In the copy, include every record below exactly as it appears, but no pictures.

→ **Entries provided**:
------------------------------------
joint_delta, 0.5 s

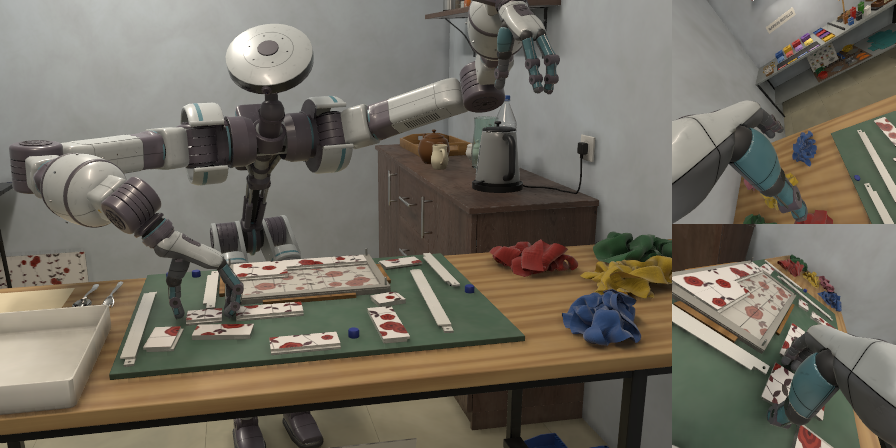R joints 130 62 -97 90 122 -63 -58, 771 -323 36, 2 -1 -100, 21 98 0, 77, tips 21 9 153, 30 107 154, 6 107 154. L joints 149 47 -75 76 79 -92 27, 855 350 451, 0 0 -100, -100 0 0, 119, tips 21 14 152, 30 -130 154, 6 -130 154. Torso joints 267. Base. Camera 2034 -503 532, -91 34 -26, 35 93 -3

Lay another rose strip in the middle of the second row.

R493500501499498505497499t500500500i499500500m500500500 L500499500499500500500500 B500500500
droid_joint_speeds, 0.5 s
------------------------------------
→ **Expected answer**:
joint_delta, 0.5 s

R joints 130 62 -97 90 122 -63 -58, 771 -323 36, 2 -1 -100, 21 98 0, 77, tips 21 9 153, 30 107 154, 6 107 154. L joints 149 47 -75 76 79 -92 27, 855 350 451, 0 0 -100, -100 0 0, 119, tips 21 14 152, 30 -130 154, 6 -130 154. Torso joints 267. Base. Camera 2034 -503 532, -91 34 -26, 35 93 -3

Lay another rose strip in the middle of the second row.

R493500501499498505497499t500500500i499500500m500500500 L500499500499500500500500 B500500500
droid_joint_speeds, 0.5 s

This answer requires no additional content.